Quem se aproxima do setor escuta os chamados simpáticos dos vendedores.
“Bom dia meu amor, venha ver o ‘chama marido rico’, tem ‘caído aos seus pés’,
‘chama dinheiro’”. Na década de 1970, Dona Isabel e o marido vendiam ervas em
Belém e tiveram a curiosidade de estudar os princípios ativos de cada um delas
em livros. Logo viram a oportunidade de oferecer produtos acabados e
combinações de ervas para os clientes. “Hoje o que mais sai é o banho sete
ervas, só erva cheirosa”, explica, sentada em frente às barracas 52 e 53.

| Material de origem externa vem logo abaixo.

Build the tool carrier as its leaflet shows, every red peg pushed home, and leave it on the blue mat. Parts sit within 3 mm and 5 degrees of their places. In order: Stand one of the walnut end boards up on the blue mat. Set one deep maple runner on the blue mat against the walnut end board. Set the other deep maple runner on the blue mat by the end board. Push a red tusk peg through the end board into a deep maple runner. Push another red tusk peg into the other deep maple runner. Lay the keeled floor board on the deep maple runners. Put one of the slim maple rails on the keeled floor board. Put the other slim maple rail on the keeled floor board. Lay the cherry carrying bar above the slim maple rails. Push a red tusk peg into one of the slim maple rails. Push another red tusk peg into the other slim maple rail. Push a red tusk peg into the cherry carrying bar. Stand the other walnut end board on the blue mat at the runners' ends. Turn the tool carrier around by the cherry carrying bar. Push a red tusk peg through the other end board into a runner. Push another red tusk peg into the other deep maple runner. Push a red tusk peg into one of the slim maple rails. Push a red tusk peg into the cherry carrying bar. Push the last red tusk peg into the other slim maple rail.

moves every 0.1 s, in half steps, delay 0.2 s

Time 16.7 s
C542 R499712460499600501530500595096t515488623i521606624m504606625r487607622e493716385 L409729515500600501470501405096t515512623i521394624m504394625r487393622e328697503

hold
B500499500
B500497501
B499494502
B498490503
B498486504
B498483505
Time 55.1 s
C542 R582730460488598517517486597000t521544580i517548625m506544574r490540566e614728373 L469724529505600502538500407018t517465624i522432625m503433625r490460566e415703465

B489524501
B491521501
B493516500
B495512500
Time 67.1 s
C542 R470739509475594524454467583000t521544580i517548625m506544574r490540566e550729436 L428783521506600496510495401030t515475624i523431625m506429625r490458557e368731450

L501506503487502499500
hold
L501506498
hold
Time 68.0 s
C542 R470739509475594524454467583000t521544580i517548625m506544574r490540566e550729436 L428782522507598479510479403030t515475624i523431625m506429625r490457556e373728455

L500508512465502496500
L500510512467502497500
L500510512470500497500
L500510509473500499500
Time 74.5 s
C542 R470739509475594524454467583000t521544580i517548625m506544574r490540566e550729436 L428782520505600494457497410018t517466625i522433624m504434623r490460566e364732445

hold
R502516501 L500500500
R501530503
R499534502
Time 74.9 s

A alguns passos dali, na barraca 75, o filho dela, João Trindade, aposta
em produtos originais. Uma de suas criações “infalíveis” é o “afasta chifre”,
uma poção capaz “de acabar com o fluxo de corno na sua casa”. “Claro que não
vai resolver chifres passados, é daqui pra frente”, alerta. Assim que criou a
receita – que guarda a sete chaves – João distribuiu um vidro para cada colega
do setor de ervas do Ver-o-peso. “E todo mundo aqui aprovou, tirando um que nem
quis testar. Já sabe o que aconteceu com ele, né?”
O mercado Ver-o-Peso foi inaugurado oficialmente em 1901. No século
XVIII, o local era usado pelos portugueses como posto de fiscalização de
entrada de mercadorias na capitania, então chamado de Casa de Haver o Peso.
“Existem registros da presença das erveiras desde o início, é um dos setores
mais tradicionais do mercado”, explica a antropóloga Dorotéa de Lima. Para ela,
as erveiras são responsáveis por aproximar a população urbana das tradições da
amazônia. “E não é só a venda do produto, elas oferecem uma consulta, conversam
muito com os clientes”.
Nas barracas 3, 4 e 5 e Miraci Trindade, outra filha de Dona Isabel, nos
dá as boas vindas. “Bom dia meu bem, o que você precisa?”. Se depender dela, a
tradição da família no Ver-o-peso não acaba tão cedo. “Hoje nossos filhos e
sobrinhos estão aprendendo as receitas também”, diz orgulhosa. Miraci lembra
com saudade da época em que a Natura assinou um contrato de repartição de
benefícios dos produtos da marca feitos com priprioca, cumaru e breu branco.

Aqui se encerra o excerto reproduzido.